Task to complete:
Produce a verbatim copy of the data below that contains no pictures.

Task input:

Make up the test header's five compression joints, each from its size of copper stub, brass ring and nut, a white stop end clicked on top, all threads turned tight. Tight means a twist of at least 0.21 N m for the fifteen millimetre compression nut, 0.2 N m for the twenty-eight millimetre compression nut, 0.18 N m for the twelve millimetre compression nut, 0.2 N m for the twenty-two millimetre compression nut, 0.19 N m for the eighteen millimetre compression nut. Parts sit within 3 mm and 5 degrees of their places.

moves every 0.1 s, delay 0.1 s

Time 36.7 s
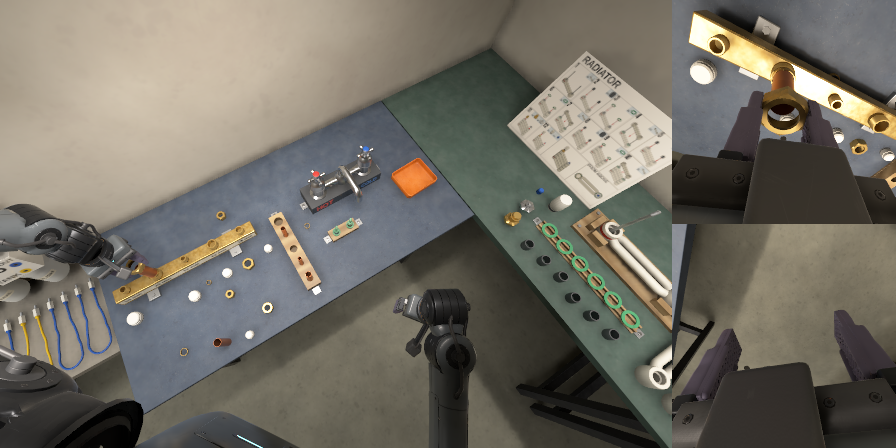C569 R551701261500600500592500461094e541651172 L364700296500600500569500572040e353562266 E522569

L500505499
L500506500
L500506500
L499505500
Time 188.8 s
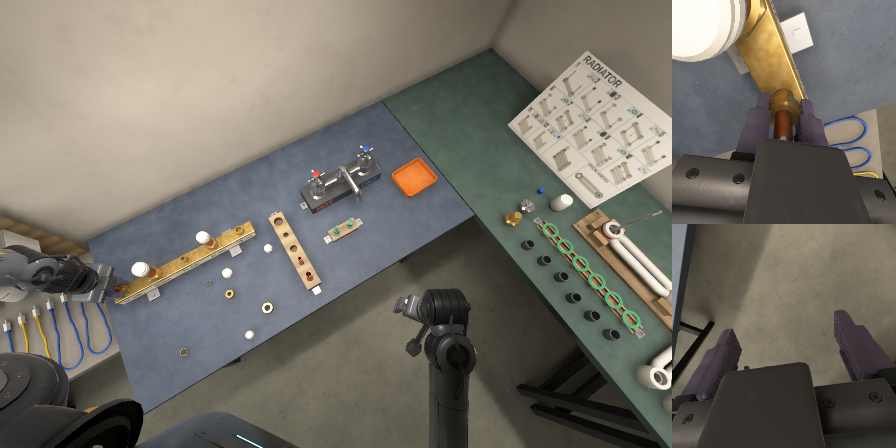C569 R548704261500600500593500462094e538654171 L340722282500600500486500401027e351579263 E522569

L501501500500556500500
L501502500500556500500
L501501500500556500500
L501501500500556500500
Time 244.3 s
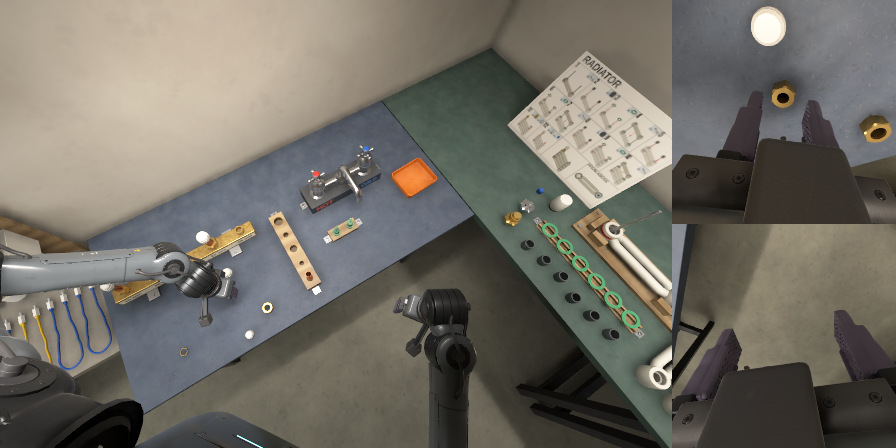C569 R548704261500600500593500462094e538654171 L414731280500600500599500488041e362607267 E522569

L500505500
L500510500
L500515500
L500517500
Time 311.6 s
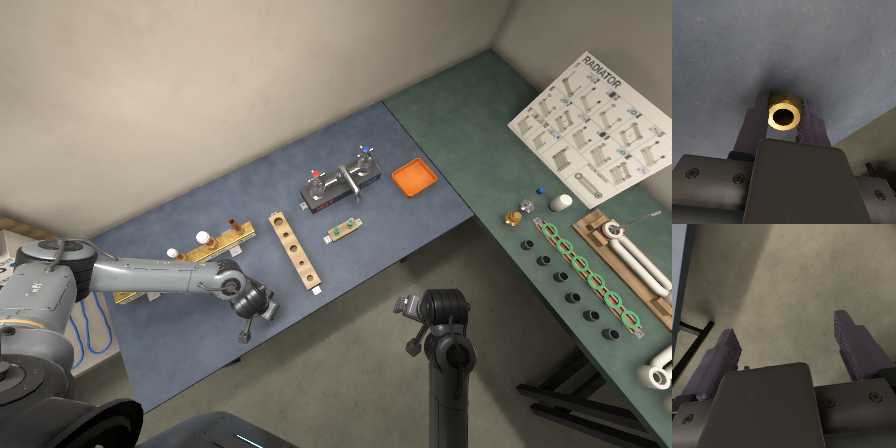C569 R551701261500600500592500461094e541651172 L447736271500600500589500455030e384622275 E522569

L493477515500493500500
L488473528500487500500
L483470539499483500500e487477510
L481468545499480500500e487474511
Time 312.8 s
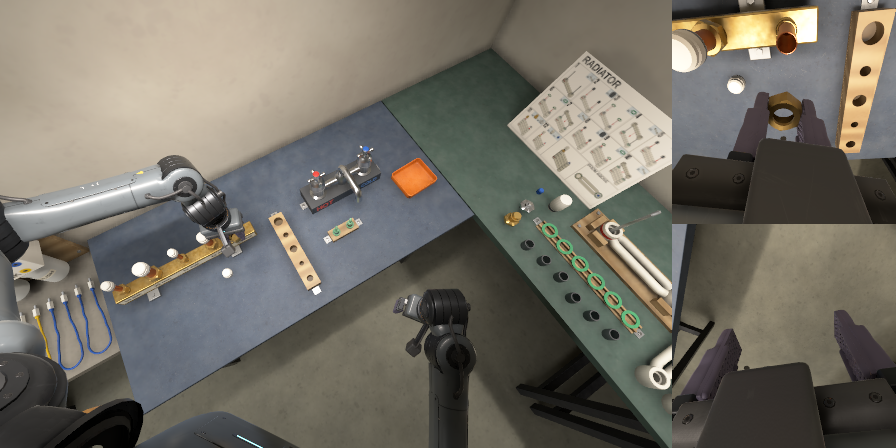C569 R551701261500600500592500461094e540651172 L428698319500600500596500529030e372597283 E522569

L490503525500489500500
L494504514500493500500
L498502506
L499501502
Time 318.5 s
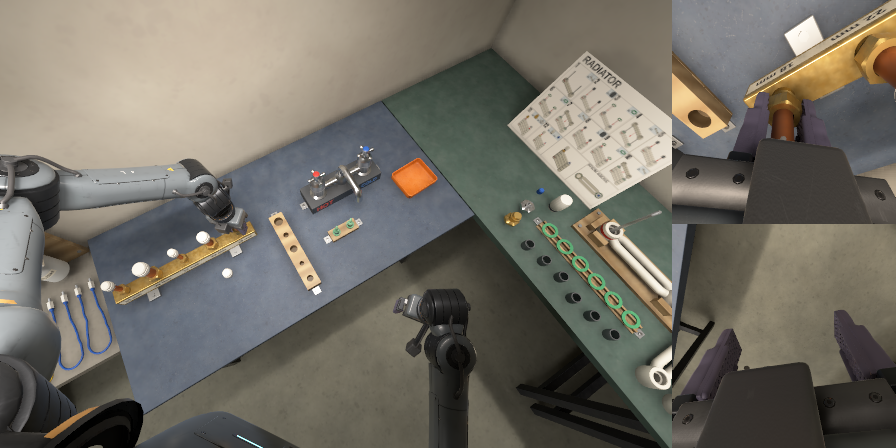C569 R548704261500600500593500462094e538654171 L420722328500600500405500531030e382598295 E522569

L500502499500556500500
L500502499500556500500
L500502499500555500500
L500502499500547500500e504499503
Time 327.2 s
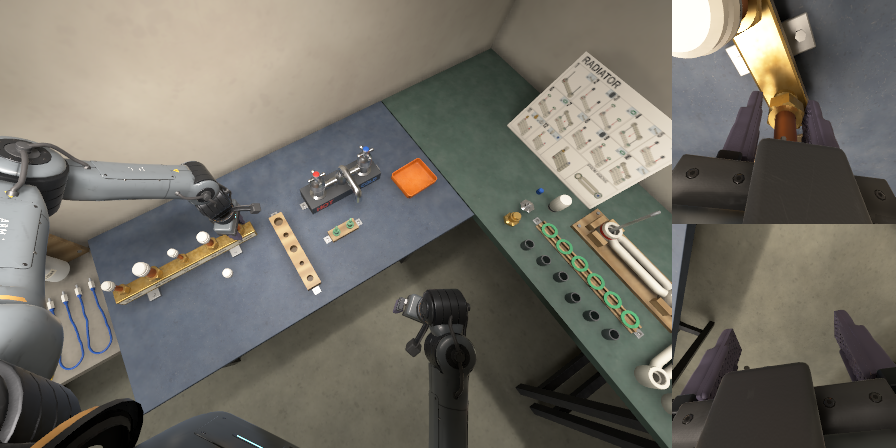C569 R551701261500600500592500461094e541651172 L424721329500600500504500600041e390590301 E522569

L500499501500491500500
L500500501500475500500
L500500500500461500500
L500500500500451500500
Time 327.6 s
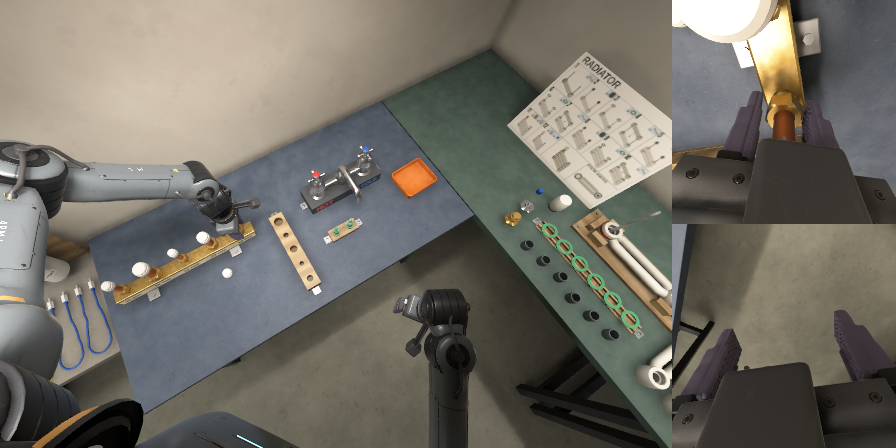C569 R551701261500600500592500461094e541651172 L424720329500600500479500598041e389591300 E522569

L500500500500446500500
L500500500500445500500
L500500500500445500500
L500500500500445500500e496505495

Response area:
Make up the test header's five compression joints, each from its size of copper stub, brass ring and nut, a white stop end clicked on top, all threads turned tight. Tight means a twist of at least 0.21 N m for the fifteen millimetre compression nut, 0.2 N m for the twenty-eight millimetre compression nut, 0.18 N m for the twelve millimetre compression nut, 0.2 N m for the twenty-two millimetre compression nut, 0.19 N m for the eighteen millimetre compression nut. Parts sit within 3 mm and 5 degrees of their places.

moves every 0.1 s, delay 0.1 s

Time 36.7 s
C569 R551701261500600500592500461094e541651172 L364700296500600500569500572040e353562266 E522569

L500505499
L500506500
L500506500
L499505500
Time 188.8 s
C569 R548704261500600500593500462094e538654171 L340722282500600500486500401027e351579263 E522569

L501501500500556500500
L501502500500556500500
L501501500500556500500
L501501500500556500500
Time 244.3 s
C569 R548704261500600500593500462094e538654171 L414731280500600500599500488041e362607267 E522569

L500505500
L500510500
L500515500
L500517500
Time 311.6 s
C569 R551701261500600500592500461094e541651172 L447736271500600500589500455030e384622275 E522569

L493477515500493500500
L488473528500487500500
L483470539499483500500e487477510
L481468545499480500500e487474511
Time 312.8 s
C569 R551701261500600500592500461094e540651172 L428698319500600500596500529030e372597283 E522569

L490503525500489500500
L494504514500493500500
L498502506
L499501502
Time 318.5 s
C569 R548704261500600500593500462094e538654171 L420722328500600500405500531030e382598295 E522569

L500502499500556500500
L500502499500556500500
L500502499500555500500
L500502499500547500500e504499503
Time 327.2 s
C569 R551701261500600500592500461094e541651172 L424721329500600500504500600041e390590301 E522569

L500499501500491500500
L500500501500475500500
L500500500500461500500
L500500500500451500500
Time 327.6 s
C569 R551701261500600500592500461094e541651172 L424720329500600500479500598041e389591300 E522569

L500500500500446500500
L500500500500445500500
L500500500500445500500
L500500500500445500500e496505495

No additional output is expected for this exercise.